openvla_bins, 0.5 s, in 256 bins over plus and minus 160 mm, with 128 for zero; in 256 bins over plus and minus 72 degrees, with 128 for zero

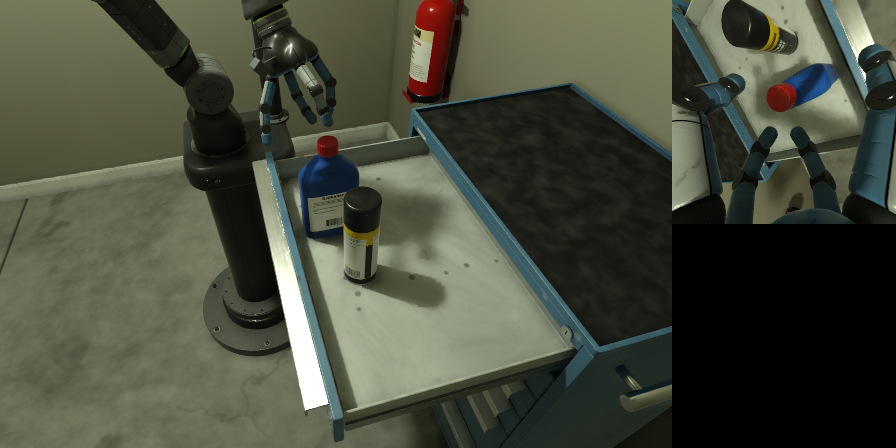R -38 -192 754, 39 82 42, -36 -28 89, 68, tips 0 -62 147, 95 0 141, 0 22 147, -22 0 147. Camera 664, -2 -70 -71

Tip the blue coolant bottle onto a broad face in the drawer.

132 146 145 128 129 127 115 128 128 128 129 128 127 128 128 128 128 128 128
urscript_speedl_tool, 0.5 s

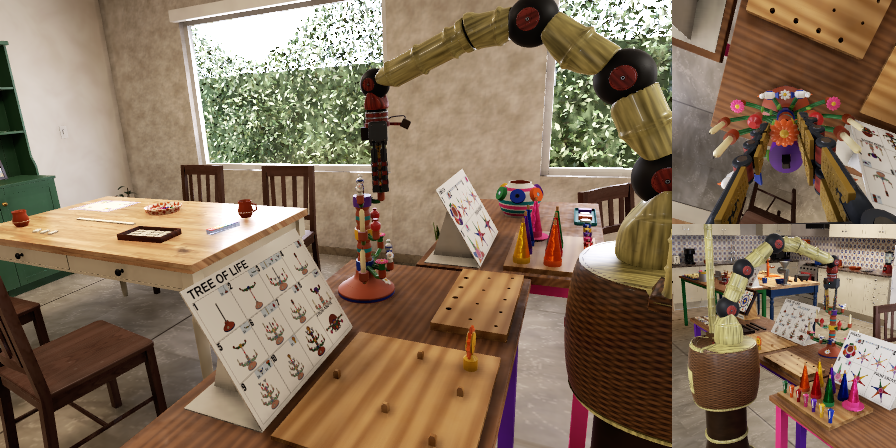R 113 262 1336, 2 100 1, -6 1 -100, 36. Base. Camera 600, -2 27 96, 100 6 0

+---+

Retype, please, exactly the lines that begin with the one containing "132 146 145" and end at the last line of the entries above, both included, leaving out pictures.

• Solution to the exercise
132 146 145 128 129 127 115 128 128 128 129 128 127 128 128 128 128 128 128
urscript_speedl_tool, 0.5 s

R 113 262 1336, 2 100 1, -6 1 -100, 36. Base. Camera 600, -2 27 96, 100 6 0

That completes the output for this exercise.